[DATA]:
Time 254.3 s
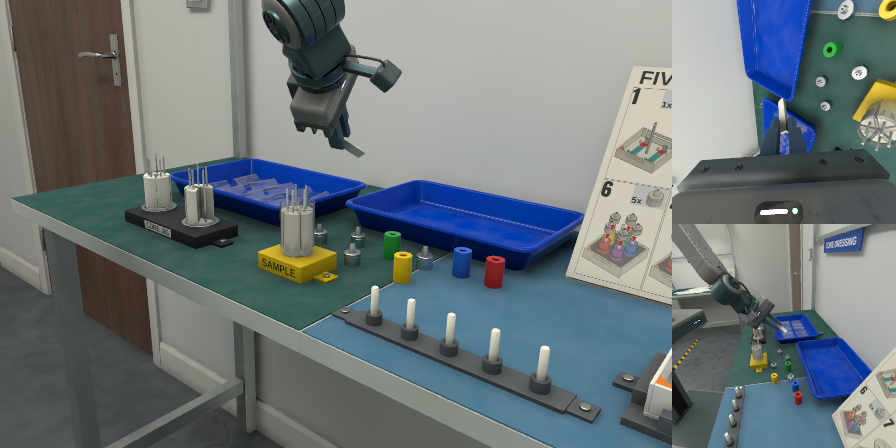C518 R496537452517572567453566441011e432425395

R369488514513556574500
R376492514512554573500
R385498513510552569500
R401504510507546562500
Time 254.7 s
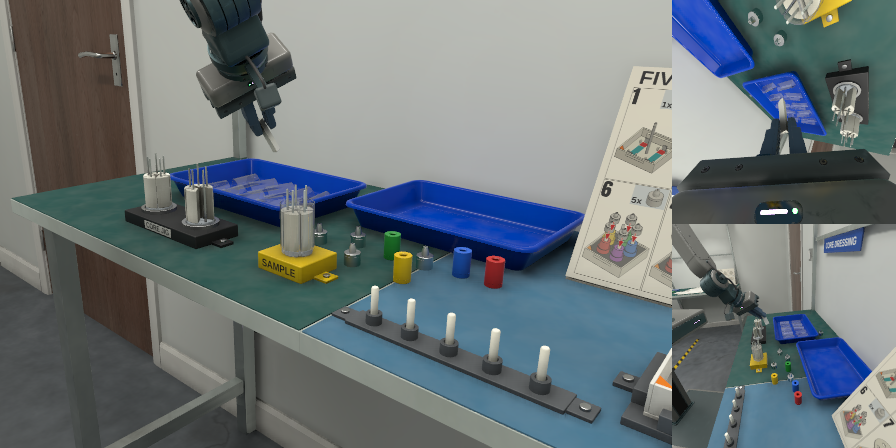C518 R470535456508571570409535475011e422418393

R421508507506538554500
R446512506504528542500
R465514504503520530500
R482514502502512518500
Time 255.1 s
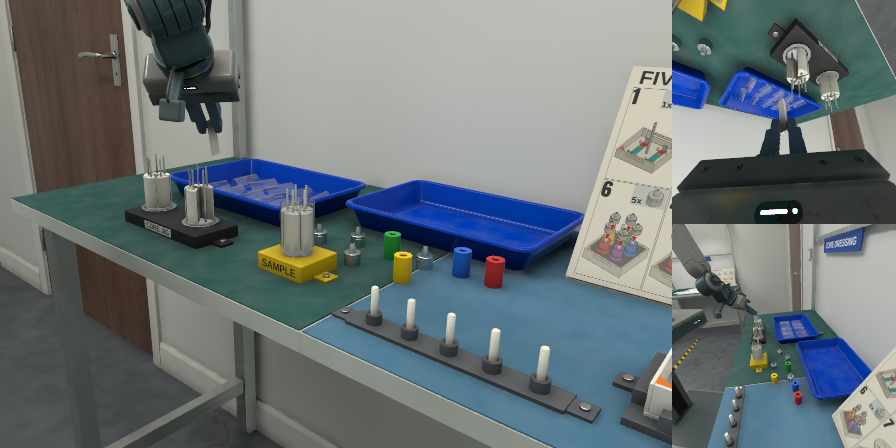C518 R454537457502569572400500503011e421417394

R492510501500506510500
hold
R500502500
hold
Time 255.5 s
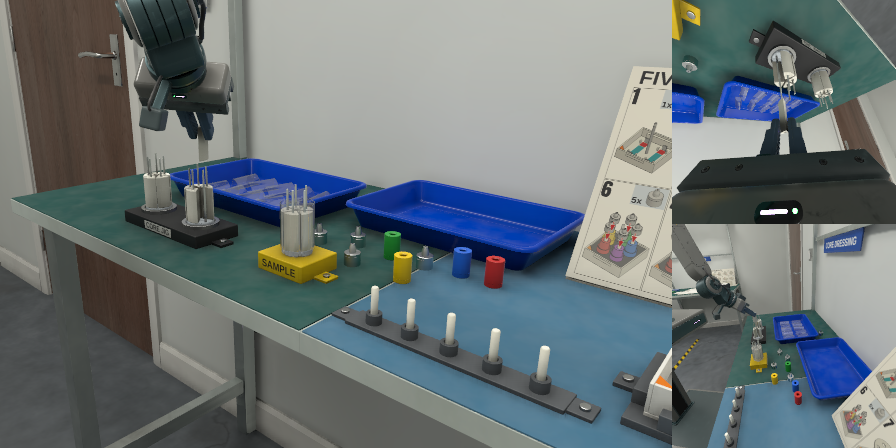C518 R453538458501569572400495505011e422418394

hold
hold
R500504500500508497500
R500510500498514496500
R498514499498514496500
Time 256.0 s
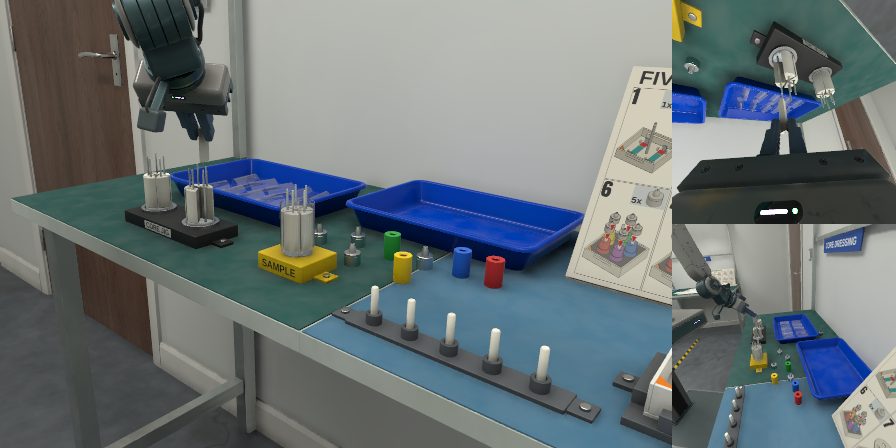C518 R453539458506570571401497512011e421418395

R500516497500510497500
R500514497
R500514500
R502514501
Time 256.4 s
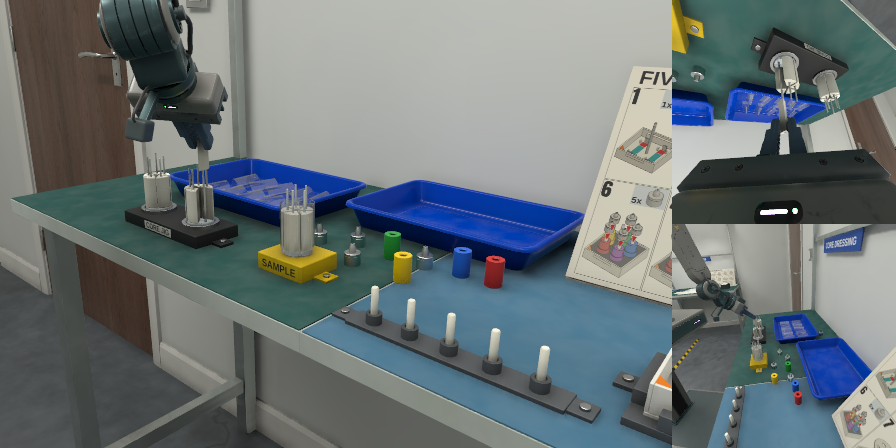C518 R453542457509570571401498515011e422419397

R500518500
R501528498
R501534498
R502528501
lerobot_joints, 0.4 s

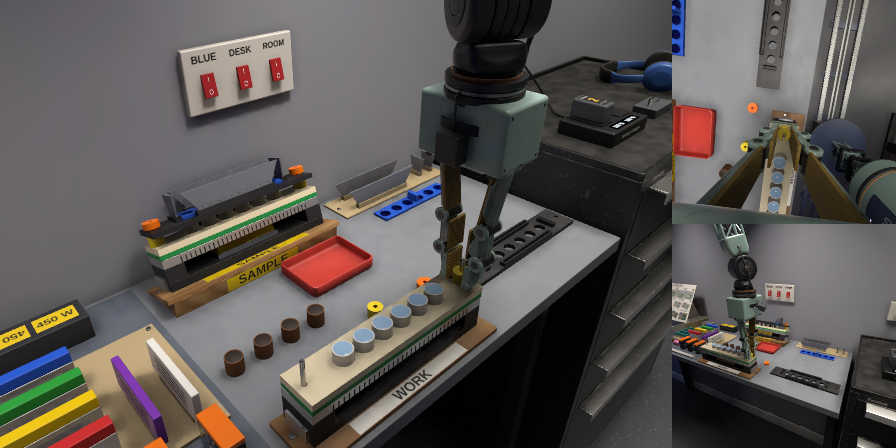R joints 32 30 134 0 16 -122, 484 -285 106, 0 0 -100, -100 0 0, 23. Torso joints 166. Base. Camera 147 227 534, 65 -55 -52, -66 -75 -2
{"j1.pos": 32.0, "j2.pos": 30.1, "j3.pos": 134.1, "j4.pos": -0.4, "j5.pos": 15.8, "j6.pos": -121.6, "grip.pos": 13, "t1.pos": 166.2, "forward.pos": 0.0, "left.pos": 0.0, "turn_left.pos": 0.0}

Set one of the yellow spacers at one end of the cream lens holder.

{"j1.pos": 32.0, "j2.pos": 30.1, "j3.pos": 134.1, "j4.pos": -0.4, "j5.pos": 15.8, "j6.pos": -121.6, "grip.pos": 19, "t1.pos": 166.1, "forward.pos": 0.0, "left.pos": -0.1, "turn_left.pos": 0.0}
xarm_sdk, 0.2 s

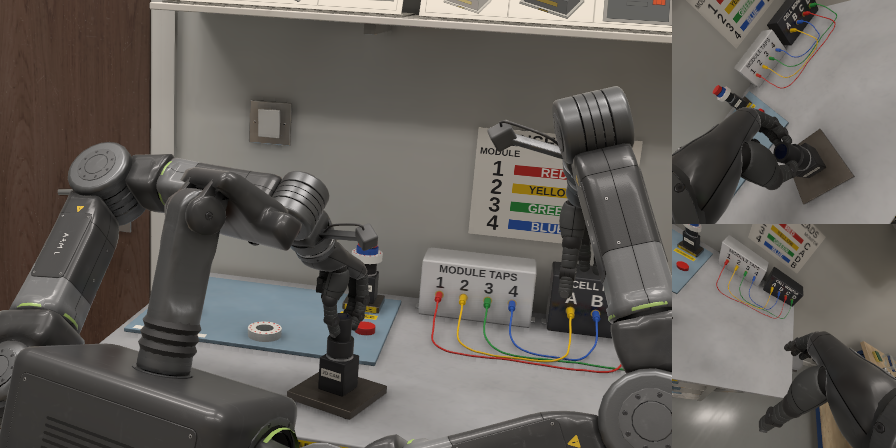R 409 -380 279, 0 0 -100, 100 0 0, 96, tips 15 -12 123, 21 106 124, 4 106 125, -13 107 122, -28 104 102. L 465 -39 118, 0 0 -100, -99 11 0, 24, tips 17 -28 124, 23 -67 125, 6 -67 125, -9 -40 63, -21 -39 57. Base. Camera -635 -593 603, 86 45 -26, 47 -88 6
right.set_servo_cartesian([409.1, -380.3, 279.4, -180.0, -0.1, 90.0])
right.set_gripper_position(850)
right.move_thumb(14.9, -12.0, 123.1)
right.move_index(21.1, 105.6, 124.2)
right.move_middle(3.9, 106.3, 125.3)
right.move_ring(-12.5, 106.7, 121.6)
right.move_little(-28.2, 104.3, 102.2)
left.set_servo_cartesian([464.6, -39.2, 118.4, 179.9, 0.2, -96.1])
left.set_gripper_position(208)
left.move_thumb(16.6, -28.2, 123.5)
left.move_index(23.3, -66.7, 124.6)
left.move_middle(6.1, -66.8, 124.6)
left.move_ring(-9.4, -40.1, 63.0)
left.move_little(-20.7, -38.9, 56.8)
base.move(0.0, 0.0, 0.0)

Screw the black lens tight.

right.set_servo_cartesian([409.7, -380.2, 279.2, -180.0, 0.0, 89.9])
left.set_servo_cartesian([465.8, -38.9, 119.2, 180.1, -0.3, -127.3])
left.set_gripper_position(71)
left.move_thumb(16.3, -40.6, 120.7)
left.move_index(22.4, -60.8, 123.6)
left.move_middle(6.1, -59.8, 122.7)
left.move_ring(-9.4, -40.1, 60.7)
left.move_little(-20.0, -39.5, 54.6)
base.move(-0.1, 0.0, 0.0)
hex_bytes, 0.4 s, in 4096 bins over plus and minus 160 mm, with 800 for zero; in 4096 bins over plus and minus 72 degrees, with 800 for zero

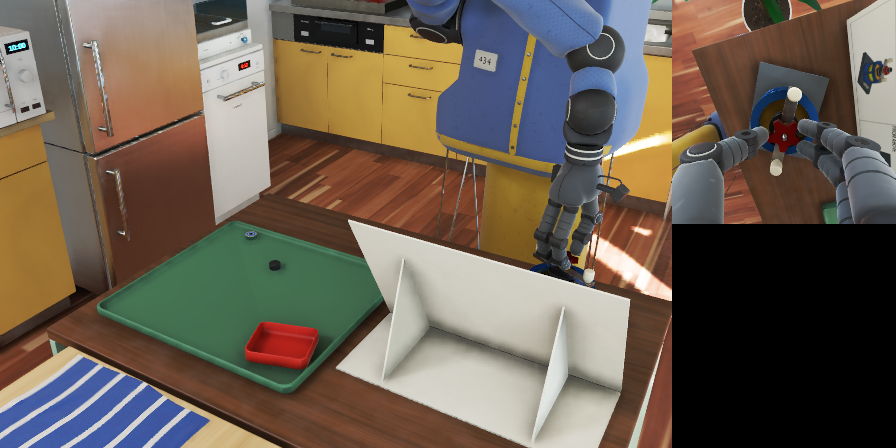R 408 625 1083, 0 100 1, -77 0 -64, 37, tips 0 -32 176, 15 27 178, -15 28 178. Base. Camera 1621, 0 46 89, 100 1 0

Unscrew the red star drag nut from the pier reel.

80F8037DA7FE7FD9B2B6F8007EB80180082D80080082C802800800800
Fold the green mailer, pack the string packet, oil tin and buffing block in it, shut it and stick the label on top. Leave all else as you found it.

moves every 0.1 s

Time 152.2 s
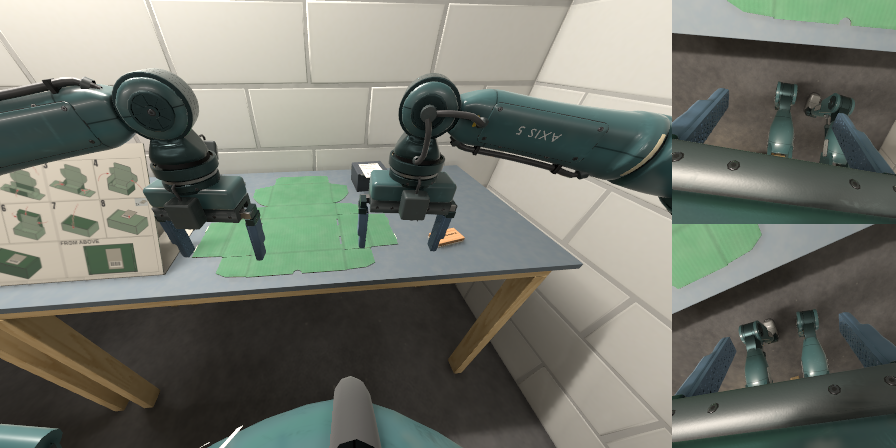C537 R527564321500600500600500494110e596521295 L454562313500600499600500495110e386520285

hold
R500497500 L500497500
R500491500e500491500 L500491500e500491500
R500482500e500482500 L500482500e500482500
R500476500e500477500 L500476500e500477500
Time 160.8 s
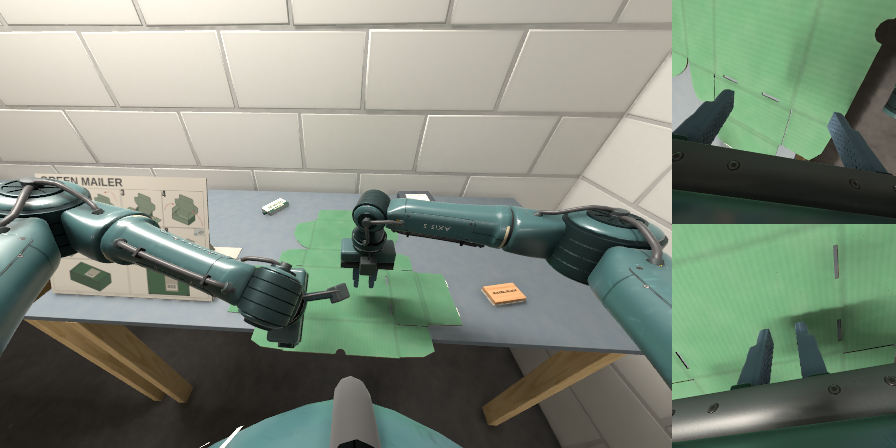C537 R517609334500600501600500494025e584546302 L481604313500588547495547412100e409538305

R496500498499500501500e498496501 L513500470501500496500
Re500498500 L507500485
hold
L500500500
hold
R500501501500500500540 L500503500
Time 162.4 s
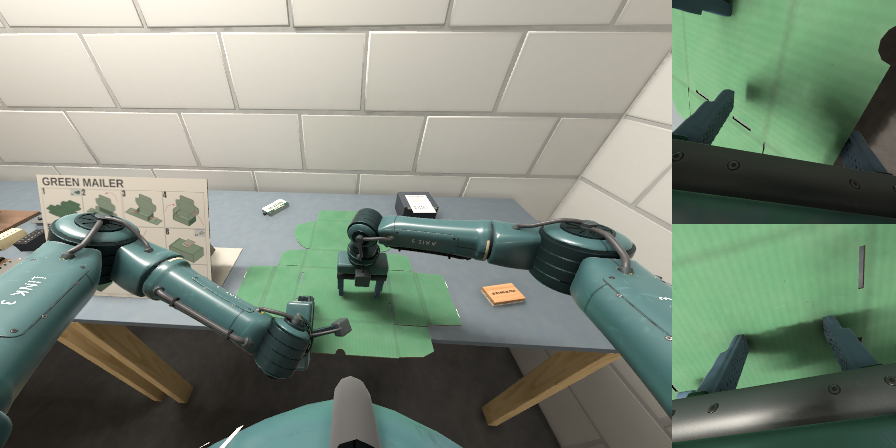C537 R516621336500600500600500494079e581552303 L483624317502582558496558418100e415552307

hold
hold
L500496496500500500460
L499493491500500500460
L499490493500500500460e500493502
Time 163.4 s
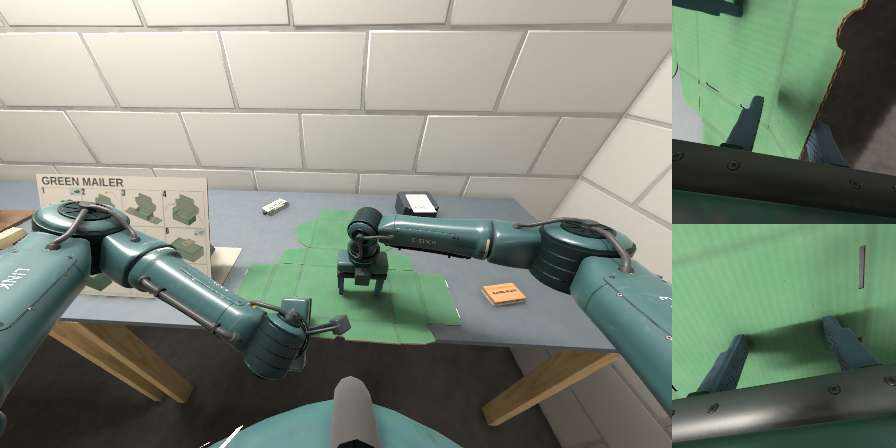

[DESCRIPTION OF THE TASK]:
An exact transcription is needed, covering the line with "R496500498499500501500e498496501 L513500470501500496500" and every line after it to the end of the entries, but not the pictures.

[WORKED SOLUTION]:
R496500498499500501500e498496501 L513500470501500496500
Re500498500 L507500485
hold
L500500500
hold
R500501501500500500540 L500503500
Time 162.4 s
C537 R516621336500600500600500494079e581552303 L483624317502582558496558418100e415552307

hold
hold
L500496496500500500460
L499493491500500500460
L499490493500500500460e500493502
Time 163.4 s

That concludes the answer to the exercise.